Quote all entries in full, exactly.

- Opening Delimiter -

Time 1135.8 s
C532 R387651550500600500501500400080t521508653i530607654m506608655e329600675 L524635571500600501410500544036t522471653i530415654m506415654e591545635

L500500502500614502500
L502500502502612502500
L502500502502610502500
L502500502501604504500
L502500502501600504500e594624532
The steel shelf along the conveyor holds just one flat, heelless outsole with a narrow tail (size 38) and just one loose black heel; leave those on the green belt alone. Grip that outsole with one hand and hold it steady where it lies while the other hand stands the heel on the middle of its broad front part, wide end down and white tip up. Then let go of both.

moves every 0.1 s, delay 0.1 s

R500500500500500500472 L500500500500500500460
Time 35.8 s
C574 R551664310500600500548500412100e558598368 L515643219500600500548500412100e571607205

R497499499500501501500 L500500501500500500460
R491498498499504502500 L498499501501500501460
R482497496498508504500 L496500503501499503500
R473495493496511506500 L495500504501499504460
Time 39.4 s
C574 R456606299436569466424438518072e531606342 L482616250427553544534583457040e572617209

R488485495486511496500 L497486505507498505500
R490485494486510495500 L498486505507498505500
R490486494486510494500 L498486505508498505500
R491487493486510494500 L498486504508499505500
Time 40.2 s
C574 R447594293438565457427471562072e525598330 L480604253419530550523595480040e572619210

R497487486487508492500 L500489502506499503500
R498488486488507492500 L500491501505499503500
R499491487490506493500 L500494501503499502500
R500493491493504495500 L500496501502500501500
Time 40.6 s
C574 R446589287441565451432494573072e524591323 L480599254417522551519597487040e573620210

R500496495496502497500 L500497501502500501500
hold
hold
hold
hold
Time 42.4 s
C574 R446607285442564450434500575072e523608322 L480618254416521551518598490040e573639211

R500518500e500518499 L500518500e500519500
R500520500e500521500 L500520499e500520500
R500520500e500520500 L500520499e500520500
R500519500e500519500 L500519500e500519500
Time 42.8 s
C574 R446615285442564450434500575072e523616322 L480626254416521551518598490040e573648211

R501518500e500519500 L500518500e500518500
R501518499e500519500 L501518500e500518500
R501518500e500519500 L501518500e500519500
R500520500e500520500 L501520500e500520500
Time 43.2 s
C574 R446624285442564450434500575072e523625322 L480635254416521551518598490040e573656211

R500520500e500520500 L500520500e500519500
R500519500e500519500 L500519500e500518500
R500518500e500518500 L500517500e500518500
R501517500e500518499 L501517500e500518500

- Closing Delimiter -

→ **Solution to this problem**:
Time 1135.8 s
C532 R387651550500600500501500400080t521508653i530607654m506608655e329600675 L524635571500600501410500544036t522471653i530415654m506415654e591545635

L500500502500614502500
L502500502502612502500
L502500502502610502500
L502500502501604504500
L502500502501600504500e594624532
The steel shelf along the conveyor holds just one flat, heelless outsole with a narrow tail (size 38) and just one loose black heel; leave those on the green belt alone. Grip that outsole with one hand and hold it steady where it lies while the other hand stands the heel on the middle of its broad front part, wide end down and white tip up. Then let go of both.

moves every 0.1 s, delay 0.1 s

R500500500500500500472 L500500500500500500460
Time 35.8 s
C574 R551664310500600500548500412100e558598368 L515643219500600500548500412100e571607205

R497499499500501501500 L500500501500500500460
R491498498499504502500 L498499501501500501460
R482497496498508504500 L496500503501499503500
R473495493496511506500 L495500504501499504460
Time 39.4 s
C574 R456606299436569466424438518072e531606342 L482616250427553544534583457040e572617209

R488485495486511496500 L497486505507498505500
R490485494486510495500 L498486505507498505500
R490486494486510494500 L498486505508498505500
R491487493486510494500 L498486504508499505500
Time 40.2 s
C574 R447594293438565457427471562072e525598330 L480604253419530550523595480040e572619210

R497487486487508492500 L500489502506499503500
R498488486488507492500 L500491501505499503500
R499491487490506493500 L500494501503499502500
R500493491493504495500 L500496501502500501500
Time 40.6 s
C574 R446589287441565451432494573072e524591323 L480599254417522551519597487040e573620210

R500496495496502497500 L500497501502500501500
hold
hold
hold
hold
Time 42.4 s
C574 R446607285442564450434500575072e523608322 L480618254416521551518598490040e573639211

R500518500e500518499 L500518500e500519500
R500520500e500521500 L500520499e500520500
R500520500e500520500 L500520499e500520500
R500519500e500519500 L500519500e500519500
Time 42.8 s
C574 R446615285442564450434500575072e523616322 L480626254416521551518598490040e573648211

R501518500e500519500 L500518500e500518500
R501518499e500519500 L501518500e500518500
R501518500e500519500 L501518500e500519500
R500520500e500520500 L501520500e500520500
Time 43.2 s
C574 R446624285442564450434500575072e523625322 L480635254416521551518598490040e573656211

R500520500e500520500 L500520500e500519500
R500519500e500519500 L500519500e500518500
R500518500e500518500 L500517500e500518500
R501517500e500518499 L501517500e500518500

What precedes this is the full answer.